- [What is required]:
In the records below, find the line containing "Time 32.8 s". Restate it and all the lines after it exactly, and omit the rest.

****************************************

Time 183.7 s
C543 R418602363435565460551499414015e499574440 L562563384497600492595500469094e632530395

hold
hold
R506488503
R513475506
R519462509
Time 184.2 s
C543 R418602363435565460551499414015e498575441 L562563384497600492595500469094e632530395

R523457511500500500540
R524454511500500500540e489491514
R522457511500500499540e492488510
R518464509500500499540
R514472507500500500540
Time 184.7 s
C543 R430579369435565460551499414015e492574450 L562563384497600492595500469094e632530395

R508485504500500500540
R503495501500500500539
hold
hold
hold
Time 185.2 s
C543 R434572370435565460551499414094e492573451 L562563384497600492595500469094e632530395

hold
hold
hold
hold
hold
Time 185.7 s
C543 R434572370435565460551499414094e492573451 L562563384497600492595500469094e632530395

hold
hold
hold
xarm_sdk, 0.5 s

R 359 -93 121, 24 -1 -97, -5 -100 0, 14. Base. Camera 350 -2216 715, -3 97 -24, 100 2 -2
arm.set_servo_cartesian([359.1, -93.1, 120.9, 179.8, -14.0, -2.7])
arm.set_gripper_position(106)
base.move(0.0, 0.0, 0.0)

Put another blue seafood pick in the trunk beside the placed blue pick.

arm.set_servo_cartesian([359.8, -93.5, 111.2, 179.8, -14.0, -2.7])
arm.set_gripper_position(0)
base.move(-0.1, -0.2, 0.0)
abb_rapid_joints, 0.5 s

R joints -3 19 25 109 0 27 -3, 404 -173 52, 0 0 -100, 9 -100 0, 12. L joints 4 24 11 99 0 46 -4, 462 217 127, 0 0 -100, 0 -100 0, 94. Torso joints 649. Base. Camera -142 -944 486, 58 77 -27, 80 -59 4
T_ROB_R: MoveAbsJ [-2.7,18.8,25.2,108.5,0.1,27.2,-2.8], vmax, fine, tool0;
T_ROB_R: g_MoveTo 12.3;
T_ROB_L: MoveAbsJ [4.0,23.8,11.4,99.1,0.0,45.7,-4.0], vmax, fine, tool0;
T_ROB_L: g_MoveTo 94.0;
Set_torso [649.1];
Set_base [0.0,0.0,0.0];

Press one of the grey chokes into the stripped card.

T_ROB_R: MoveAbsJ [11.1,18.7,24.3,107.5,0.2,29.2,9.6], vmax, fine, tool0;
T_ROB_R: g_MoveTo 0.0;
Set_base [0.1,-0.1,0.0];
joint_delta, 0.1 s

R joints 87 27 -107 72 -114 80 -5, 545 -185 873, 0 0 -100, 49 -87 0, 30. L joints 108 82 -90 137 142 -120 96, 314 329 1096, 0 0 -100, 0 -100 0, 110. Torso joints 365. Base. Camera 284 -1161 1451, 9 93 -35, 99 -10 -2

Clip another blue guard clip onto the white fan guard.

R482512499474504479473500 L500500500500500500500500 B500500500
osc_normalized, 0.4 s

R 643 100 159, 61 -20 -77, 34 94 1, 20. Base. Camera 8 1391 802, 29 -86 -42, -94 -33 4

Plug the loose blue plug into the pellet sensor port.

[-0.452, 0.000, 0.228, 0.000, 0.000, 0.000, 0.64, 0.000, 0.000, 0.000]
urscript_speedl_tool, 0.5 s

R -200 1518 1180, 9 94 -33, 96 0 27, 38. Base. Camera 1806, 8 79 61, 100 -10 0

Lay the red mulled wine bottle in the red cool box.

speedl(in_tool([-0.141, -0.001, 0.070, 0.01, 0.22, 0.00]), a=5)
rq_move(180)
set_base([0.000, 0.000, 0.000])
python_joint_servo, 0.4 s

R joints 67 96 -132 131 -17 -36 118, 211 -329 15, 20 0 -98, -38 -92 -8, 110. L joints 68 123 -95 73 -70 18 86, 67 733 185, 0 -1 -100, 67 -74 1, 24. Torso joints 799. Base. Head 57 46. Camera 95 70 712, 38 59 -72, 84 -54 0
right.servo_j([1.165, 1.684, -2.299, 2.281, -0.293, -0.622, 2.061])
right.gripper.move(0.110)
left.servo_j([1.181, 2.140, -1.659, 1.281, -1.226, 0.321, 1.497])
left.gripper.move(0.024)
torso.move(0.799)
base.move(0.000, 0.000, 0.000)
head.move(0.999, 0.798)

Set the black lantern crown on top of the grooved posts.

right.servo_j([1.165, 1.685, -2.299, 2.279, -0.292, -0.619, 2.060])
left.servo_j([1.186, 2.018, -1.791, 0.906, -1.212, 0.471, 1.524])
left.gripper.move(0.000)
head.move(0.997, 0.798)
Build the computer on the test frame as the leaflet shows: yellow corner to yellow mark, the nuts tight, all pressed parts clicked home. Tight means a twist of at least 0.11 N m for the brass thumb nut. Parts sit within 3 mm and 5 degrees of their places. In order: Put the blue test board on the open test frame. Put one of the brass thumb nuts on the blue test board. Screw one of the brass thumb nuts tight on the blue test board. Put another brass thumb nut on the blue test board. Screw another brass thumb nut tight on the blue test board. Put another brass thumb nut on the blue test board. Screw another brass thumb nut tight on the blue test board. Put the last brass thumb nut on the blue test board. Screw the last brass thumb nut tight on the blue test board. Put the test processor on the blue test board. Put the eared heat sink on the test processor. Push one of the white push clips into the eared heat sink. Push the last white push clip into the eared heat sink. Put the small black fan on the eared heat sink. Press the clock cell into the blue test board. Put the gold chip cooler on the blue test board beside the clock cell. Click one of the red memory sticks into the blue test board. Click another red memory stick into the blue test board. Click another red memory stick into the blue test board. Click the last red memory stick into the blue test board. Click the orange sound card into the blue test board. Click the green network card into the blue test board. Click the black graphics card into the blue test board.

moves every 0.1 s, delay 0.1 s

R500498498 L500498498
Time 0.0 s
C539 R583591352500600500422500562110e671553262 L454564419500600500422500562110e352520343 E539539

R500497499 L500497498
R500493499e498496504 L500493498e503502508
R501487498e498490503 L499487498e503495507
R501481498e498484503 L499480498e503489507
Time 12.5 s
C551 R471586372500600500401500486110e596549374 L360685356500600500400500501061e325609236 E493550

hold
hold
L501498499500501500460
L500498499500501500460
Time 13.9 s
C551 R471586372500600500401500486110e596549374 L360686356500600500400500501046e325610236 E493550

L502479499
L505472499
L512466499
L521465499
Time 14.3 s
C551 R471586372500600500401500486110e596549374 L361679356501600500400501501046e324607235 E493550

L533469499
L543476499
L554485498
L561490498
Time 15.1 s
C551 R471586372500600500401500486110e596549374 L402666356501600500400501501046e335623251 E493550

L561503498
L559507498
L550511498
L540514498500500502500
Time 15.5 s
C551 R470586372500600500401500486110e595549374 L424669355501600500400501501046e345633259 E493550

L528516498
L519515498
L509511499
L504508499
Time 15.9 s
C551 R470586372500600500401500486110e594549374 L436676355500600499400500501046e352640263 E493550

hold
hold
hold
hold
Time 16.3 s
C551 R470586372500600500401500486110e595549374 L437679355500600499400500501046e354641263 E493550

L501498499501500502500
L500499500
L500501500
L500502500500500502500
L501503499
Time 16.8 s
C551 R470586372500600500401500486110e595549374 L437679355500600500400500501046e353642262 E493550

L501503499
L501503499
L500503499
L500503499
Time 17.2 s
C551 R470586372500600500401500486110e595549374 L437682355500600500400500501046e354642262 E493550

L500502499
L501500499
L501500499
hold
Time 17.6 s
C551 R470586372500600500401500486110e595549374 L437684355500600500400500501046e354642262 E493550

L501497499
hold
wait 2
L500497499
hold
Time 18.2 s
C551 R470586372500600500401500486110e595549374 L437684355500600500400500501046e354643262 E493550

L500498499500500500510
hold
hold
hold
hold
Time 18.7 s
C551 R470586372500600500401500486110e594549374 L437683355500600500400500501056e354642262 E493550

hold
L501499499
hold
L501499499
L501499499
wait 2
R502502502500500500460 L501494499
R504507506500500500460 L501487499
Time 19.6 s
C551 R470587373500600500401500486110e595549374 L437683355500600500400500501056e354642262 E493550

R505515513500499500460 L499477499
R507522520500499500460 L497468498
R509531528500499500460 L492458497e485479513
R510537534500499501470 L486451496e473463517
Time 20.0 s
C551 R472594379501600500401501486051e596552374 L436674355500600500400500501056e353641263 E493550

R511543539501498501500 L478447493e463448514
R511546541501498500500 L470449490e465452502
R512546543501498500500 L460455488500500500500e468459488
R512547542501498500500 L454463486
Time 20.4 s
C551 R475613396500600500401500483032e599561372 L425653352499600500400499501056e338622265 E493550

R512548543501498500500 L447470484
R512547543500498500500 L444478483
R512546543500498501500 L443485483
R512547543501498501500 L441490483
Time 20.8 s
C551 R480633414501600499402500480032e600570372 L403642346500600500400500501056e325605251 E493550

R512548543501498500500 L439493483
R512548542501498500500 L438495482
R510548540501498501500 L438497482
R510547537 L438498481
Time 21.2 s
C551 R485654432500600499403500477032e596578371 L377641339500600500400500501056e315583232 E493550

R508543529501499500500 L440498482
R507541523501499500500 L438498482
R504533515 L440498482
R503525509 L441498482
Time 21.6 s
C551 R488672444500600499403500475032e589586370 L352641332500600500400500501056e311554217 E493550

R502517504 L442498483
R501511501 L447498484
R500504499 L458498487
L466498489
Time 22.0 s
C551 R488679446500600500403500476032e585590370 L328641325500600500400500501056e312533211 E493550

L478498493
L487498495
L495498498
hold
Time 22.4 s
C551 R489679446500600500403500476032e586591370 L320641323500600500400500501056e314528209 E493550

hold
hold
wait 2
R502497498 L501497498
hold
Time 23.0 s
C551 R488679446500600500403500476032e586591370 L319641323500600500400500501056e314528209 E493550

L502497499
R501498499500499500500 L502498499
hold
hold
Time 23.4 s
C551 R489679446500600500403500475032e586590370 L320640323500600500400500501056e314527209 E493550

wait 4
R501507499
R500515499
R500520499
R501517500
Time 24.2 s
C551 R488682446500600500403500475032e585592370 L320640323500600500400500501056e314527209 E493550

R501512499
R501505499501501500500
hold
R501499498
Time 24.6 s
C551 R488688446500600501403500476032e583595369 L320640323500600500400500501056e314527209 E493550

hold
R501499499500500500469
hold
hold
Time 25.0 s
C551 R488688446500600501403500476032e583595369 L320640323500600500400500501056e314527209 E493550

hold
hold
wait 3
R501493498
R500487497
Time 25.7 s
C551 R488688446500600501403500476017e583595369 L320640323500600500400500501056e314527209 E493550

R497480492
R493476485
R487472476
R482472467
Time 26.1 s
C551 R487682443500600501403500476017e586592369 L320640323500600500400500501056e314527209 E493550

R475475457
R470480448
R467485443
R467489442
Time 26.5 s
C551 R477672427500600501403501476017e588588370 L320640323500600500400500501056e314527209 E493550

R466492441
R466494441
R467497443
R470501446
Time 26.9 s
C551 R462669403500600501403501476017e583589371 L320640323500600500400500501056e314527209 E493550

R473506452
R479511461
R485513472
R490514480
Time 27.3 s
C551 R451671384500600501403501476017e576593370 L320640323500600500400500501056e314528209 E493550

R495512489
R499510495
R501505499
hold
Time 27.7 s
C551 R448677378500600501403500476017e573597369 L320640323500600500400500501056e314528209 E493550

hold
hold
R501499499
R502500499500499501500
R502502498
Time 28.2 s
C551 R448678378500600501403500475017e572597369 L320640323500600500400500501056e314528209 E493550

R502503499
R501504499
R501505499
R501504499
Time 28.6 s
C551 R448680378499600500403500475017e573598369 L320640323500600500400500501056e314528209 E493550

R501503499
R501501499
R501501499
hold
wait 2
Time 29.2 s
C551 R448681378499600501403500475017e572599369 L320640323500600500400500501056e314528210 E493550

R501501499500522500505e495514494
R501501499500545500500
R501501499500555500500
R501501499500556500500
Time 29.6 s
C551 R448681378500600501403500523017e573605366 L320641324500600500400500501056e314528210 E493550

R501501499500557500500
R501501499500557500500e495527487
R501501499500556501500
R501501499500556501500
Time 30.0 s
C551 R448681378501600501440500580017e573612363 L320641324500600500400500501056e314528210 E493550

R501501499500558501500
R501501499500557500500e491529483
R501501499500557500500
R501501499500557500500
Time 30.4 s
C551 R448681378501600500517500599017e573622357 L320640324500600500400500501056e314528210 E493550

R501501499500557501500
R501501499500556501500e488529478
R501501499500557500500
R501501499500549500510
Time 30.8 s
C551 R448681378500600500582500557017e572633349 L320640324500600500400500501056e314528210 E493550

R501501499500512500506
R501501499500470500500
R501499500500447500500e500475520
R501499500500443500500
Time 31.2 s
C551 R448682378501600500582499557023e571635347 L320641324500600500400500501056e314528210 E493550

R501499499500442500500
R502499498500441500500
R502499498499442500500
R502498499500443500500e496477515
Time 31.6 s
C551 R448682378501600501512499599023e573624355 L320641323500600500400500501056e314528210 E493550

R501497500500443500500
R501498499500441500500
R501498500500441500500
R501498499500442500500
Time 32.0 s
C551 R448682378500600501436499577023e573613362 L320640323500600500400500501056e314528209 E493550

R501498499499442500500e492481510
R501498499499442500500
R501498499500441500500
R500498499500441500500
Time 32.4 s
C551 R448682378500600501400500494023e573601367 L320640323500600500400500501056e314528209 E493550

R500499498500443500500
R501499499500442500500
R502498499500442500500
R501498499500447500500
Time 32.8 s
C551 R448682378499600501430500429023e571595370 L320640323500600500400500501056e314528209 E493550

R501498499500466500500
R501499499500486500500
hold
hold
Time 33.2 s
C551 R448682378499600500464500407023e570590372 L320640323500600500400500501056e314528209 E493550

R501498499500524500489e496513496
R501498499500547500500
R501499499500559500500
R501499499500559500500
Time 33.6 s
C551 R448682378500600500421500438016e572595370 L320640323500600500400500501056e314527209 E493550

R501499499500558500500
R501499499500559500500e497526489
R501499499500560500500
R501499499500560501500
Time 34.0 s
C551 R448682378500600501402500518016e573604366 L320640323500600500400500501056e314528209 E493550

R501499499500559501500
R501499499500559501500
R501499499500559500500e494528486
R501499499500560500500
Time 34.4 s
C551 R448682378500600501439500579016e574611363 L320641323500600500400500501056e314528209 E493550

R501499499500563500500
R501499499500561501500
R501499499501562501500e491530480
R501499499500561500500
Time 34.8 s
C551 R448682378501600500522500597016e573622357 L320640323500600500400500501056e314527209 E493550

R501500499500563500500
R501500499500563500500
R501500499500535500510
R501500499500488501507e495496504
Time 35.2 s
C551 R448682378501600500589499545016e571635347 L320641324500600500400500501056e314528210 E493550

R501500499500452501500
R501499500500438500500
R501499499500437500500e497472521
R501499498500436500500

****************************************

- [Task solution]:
Time 32.8 s
C551 R448682378499600501430500429023e571595370 L320640323500600500400500501056e314528209 E493550

R501498499500466500500
R501499499500486500500
hold
hold
Time 33.2 s
C551 R448682378499600500464500407023e570590372 L320640323500600500400500501056e314528209 E493550

R501498499500524500489e496513496
R501498499500547500500
R501499499500559500500
R501499499500559500500
Time 33.6 s
C551 R448682378500600500421500438016e572595370 L320640323500600500400500501056e314527209 E493550

R501499499500558500500
R501499499500559500500e497526489
R501499499500560500500
R501499499500560501500
Time 34.0 s
C551 R448682378500600501402500518016e573604366 L320640323500600500400500501056e314528209 E493550

R501499499500559501500
R501499499500559501500
R501499499500559500500e494528486
R501499499500560500500
Time 34.4 s
C551 R448682378500600501439500579016e574611363 L320641323500600500400500501056e314528209 E493550

R501499499500563500500
R501499499500561501500
R501499499501562501500e491530480
R501499499500561500500
Time 34.8 s
C551 R448682378501600500522500597016e573622357 L320640323500600500400500501056e314527209 E493550

R501500499500563500500
R501500499500563500500
R501500499500535500510
R501500499500488501507e495496504
Time 35.2 s
C551 R448682378501600500589499545016e571635347 L320641324500600500400500501056e314528210 E493550

R501500499500452501500
R501499500500438500500
R501499499500437500500e497472521
R501499498500436500500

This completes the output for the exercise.